Une première somme de 20 millions d'euros réunie pour les victimes de pédocriminalité dans l'Eglise
Les vingt millions d'euros annoncés ont été récoltés: le Selam, le fonds recueillant les contributions des évêques et diocèses, a réuni la première somme nécessaire pour indemniser les victimes de pédocriminalité dans l'Eglise souhaitant une réparation financière.
"C'est le premier acte. L'Eglise est au rendez-vous de ce qu'elle a annoncé", a affirmé mardi à l'AFP Gilles Vermot-Desroches, président du Fonds de secours et de lutte contre les abus sur mineurs (Selam).
Cette structure chargée de recueillir les fonds, voulue en 2021 par l'Eglise, est gérée par un conseil d'administration d'une vingtaine de membres et présidée par ce laïc, ancien président des Scouts et Guides de France.
Lors d'un conseil d'administration qui s'est tenu lundi, deux premières enveloppes ont été décidées: une première, de "cinq millions d'euros", sera affectée à l"'accompagnement financier" des victimes, selon M. Vermot-Desroches.
Concrètement, les victimes réclamant réparation sous forme financière auprès de l'Instance nationale indépendante de reconnaissance et de réparation (Inirr, en cours de constitution, ndlr) seront indemnisées par le Selam, après transfert de la demande de l'Inirr au Selam et son approbation par ce dernier, a-t-il précisé.
Une autre enveloppe d'"un million" d'euros a aussi été décidée, laquelle sera affectée à des "démarches de prévention et de mémoire" (plaque, lieu de mémoire par exemple), dans les "six mois", a-t-il précisé.
En novembre, un mois après la parution du rapport Sauvé sur l'ampleur du phénomène de pédocriminalité, l'épiscopat avait reconnu la "responsabilité" de l'Eglise dans ces actes et annoncé qu'il allait mettre la main à la poche.
Le président de la Conférence des évêques de France (CEF) Eric de Moulins-Beaufort, avait déclaré, "pour commencer", vouloir "rassembler 20 millions d'euros", en "prenant sur le patrimoine immobilier et les placements de l'Eglise".
Depuis, les économes des quelque 100 diocèses de France ont fait l'inventaire de leurs ressources disponibles - biens immobiliers et mobiliers - et ont peu à peu versé leur contribution.
- "Remplir les caisses" -
A titre d'exemple, le diocèse de Créteil a pris la décision de vendre la maison de l'évêque.

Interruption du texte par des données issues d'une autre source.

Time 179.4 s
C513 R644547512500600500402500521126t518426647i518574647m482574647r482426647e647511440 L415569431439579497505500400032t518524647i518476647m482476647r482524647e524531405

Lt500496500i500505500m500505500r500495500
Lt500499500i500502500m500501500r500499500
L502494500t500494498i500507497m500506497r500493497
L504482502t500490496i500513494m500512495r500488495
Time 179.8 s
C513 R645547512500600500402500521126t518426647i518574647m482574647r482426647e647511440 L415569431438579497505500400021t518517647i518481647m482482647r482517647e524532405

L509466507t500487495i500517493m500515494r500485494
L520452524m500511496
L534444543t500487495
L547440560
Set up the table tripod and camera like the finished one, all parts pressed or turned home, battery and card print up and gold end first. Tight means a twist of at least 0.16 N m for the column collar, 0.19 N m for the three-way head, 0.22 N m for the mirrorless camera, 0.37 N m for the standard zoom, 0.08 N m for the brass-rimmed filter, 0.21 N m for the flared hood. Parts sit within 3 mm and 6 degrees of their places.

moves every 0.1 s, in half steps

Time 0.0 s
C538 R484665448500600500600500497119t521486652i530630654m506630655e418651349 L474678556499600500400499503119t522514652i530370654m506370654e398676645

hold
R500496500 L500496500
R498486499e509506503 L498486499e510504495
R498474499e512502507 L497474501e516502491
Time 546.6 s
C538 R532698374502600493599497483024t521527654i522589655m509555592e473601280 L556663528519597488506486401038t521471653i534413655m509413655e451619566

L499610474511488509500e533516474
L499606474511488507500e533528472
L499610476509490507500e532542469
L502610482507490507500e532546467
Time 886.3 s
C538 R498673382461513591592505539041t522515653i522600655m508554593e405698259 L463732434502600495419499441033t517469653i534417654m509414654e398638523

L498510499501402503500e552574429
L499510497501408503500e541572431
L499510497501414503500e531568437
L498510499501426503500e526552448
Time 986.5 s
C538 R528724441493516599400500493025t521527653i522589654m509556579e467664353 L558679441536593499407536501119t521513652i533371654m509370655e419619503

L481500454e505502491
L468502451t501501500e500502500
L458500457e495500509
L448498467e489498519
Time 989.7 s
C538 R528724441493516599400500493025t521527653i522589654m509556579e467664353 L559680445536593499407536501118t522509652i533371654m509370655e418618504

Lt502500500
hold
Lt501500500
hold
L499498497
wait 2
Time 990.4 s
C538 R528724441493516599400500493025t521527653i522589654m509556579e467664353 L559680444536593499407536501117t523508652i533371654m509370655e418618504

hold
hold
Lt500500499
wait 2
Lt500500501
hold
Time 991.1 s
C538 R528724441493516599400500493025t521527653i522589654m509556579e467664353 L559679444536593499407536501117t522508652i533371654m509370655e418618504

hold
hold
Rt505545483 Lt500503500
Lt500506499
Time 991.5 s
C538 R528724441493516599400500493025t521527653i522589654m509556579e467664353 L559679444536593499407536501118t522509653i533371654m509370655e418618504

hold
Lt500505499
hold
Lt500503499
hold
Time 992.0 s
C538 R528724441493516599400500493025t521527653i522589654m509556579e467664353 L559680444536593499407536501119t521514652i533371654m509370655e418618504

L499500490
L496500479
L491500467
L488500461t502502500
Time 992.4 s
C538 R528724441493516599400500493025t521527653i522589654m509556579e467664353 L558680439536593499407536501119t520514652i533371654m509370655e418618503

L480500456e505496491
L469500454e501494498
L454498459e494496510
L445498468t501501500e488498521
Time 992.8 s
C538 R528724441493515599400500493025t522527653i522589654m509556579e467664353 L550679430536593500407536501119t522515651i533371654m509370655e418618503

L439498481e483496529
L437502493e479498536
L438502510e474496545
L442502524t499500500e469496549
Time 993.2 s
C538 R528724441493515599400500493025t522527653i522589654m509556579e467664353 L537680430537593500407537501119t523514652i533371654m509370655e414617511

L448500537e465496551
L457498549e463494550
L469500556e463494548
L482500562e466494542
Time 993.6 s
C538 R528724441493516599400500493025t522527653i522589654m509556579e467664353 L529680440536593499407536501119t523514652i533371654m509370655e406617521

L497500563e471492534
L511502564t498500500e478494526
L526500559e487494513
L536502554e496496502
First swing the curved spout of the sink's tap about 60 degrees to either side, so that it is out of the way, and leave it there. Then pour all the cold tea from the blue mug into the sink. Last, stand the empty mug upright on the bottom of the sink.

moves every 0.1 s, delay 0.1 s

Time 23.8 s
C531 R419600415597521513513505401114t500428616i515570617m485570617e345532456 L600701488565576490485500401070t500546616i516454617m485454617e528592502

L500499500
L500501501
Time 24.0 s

Ceux de Lyon et Rennes ont annoncé, respectivement, un abondement à hauteur de 750.000 et 500.000 euros. Le diocèse de Paris avait promis un montant d'environ deux millions d'euros.
Au final, "la décision des évêques de doter le Selam de 20 millions a été tenue, et ce en deux mois", s'est félicité M. Vermot-Desroches.
Parmi les contributeurs, "après la CEF, une écrasante majorité des évêques ont donné à titre personnel, chacun en fonction de ses moyens" et une "écrasante majorité des diocèses a fait ce geste", a-t-il précisé.
Si les diocèses sont les principaux contributeurs, les dons personnels sont aussi possibles, même si l'Eglise s'était résolue, sur les recommandations de la Commission indépendante sur les abus sexuels dans l'Eglise (Ciase) présidée par Jean-Marc Sauvé, à ne pas faire d'appel public à la générosité des fidèles.
M. Vermot-Desroches a confié que la première personne à avoir contribué au fonds Selam était... "une victime".
"Vingt millions, ça veut dire que l'Eglise peut se mobiliser pour remplir les caisses", a réagi auprès de l'AFP Olivier Savignac, du collectif de victimes "Parler et revivre". Et ce "alors qu'avant le rapport Sauvé, elle disait ne pas pouvoir pourvoir ce fonds, que c'était aux fidèles de le faire !", a-t-il rappelé.
"Ca va dans le sens de ce qu'on attend en terme de démarche de réparation", a-t-il ajouté, soulignant toutefois que 20 millions ne seraient "pas suffisants".
Il s'est au passage inquiété du fait que l'Inirr ne soit pas encore sur pied. "Il faut a minima qu'une ligne directe, un mail, un premier contact soit mis en place", a-t-il dit.
Publié début octobre, le rapport Sauvé avait secoué toute l'institution en estimant à 330.000 le nombre de personnes de plus de 18 ans ayant fait l'objet de violences sexuelles depuis 1950, quand elles étaient mineures, de la part de clercs, de religieux ou de personnes laïques en lien avec l'Église.